Probability#

Basics of Probability#

Probability theory deals with the likelihood of events occurring in a defined sample space. Some key foundational concepts include:

Sample Spaces and Events#

Sample Space ($\Omega$): The set of all possible outcomes of an experiment. For example, for a coin flip, $\Omega = \{\text{heads}, \text{tails}\}$.
Event ($A$): A subset of the sample space. For example, the event of getting heads when flipping a coin is $A = \{\text{heads}\}$.

Set Operations#

Union ($A \cup B$): The event that either $A$ or $B$ (or both) occurs.
Intersection ($A \cap B$): The event that both $A$ and $B$ occur.
Complement ($A^c$): The event that $A$ does not occur.

Basic Probability Rules#

Addition Rule: For any two events $A$ and $B$,

\[ P(A \cup B) = P(A) + P(B) - P(A \cap B) \]

Multiplication Rule: For two events $A$ and $B$,

\[ P(A \cap B) = P(A|B)P(B) = P(B|A)P(A) \]

Conditional Probability#

Given two events $A, B \in \Omega$, the conditional probability of $A$ given $B$ is:

\[ P(A|B) = \frac{P(A \cap B)}{P(B)} \]

Independent Events#

Two events $A$ and $B$ are said to be independent if the occurrence of one does not affect the probability of the occurrence of the other. Formally, $A$ and $B$ are independent ($A \perp B$) if:

\[ P(A \cap B) = P(A)P(B) \]

Equivalently, $A$ and $B$ are independent if:

\[ P(A|B) = P(A) \quad \text{and} \quad P(B|A) = P(B) \]
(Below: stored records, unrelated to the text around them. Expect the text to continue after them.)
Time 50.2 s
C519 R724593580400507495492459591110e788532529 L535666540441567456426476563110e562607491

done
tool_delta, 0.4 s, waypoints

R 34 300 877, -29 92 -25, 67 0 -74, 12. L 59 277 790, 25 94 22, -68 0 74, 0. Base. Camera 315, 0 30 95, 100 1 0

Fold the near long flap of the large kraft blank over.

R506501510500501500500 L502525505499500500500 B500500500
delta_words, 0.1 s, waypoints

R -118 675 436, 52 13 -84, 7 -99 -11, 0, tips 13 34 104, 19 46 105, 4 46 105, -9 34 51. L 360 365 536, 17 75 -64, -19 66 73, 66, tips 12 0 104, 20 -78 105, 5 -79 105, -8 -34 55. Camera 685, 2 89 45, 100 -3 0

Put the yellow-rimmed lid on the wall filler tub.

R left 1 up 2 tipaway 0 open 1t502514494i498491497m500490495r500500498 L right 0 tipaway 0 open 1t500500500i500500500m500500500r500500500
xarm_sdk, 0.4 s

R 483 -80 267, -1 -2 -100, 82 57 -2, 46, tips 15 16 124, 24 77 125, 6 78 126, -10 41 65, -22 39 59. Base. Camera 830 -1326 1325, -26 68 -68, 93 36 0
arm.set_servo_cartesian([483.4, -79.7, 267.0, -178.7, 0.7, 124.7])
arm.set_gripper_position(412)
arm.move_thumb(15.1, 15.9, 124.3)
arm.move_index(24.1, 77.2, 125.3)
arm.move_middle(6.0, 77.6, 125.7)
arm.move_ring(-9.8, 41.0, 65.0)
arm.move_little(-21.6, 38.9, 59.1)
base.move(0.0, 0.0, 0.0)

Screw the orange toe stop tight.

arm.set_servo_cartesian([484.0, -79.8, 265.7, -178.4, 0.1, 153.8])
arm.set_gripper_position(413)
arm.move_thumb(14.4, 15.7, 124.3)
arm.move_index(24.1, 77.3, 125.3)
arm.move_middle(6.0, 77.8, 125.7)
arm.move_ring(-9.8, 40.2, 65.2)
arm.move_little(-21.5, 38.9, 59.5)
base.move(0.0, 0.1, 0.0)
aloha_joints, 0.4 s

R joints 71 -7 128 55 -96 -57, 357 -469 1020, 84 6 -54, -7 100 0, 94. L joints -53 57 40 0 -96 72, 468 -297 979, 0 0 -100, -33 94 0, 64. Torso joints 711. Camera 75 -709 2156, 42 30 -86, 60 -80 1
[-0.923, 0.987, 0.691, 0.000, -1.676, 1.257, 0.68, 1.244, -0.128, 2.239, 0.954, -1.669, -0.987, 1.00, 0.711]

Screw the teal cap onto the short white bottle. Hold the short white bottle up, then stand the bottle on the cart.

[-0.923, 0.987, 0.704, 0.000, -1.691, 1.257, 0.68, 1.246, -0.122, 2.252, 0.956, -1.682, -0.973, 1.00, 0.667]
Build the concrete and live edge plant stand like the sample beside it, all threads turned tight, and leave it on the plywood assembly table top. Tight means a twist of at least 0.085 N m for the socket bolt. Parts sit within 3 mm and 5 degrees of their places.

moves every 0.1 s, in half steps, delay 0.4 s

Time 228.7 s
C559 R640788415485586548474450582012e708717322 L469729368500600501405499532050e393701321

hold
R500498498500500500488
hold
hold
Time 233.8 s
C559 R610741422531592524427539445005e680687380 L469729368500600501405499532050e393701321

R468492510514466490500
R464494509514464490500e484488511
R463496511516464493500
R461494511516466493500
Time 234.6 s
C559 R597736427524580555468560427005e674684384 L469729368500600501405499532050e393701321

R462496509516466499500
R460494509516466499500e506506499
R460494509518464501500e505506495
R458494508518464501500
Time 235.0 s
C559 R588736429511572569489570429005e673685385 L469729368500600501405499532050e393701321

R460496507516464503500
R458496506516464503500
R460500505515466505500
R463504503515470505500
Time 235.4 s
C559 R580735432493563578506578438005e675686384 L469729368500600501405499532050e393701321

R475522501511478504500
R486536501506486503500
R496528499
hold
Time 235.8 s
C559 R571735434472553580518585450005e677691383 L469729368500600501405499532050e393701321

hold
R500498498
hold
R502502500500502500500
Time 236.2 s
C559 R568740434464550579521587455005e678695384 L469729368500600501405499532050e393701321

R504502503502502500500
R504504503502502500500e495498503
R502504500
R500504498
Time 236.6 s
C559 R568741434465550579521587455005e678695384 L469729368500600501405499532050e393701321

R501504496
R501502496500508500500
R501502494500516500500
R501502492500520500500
Conditional Independence: Events $A$ and $B$ are independent given $C$ if:

\[ P(A, B|C) = P(A|C) P(B|C) \]

Key Theorems#

Law of Total Probability#

Let $B_1, B_2, \ldots, B_n$ be events that partition the sample space. Then:

\[ P(A) = \sum_{i=1}^n P(A|B_i) P(B_i) \]

Bayes’ Theorem#

Given events $A$ and $B$:

\[ P(A|B) = \frac{P(B|A) P(A)}{P(B)} \]

For events conditioned on $C$:

\[ P(A|B, C) = \frac{P(B|A, C) P(A|C)}{P(B|C)} \]

Random Variables#

Probability consists of events and their corresponding likelihood of occurring. We often assign values to events, defining a function from events to real numbers. This function is called a random variable.

Discrete and Continuous Random Variables#

Discrete Random Variables: These take on a countable number of distinct values. For example, the number of heads in 10 coin flips is a discrete random variable.
Continuous Random Variables: These take on an uncountable number of possible values, often within a range. For example, the exact height of a person is a continuous random variable.

For example, consider a game where if a coin lands heads, you win $5, and if it lands tails, you lose $10. The random variable $X$ can be defined as:

\[\begin{split} X(\omega) = \begin{cases} 5 & \text{if } \omega \text{ is heads} \\ -10 & \text{if } \omega \text{ is tails} \end{cases} \end{split}\]

Here, $\omega$ represents the outcome of the coin flip. To analyze such scenarios, we use the concept of expected value.

Expected Value#

The expected value (or mean, expectation, average) is the weighted average of all possible values of a random variable. For a discrete random variable $X : \Omega \to \mathbb{R}^d$, the expected value is calculated as:

\[ E(X) = \sum_{\omega \in \Omega} X(\omega) P(\omega) \]

Variance#

Variance measures how far values of a random variable are spread from the mean:

\[ Var(X) = E\left[(X - E(X))^2\right] = E(X^2) - (E(X))^2 \]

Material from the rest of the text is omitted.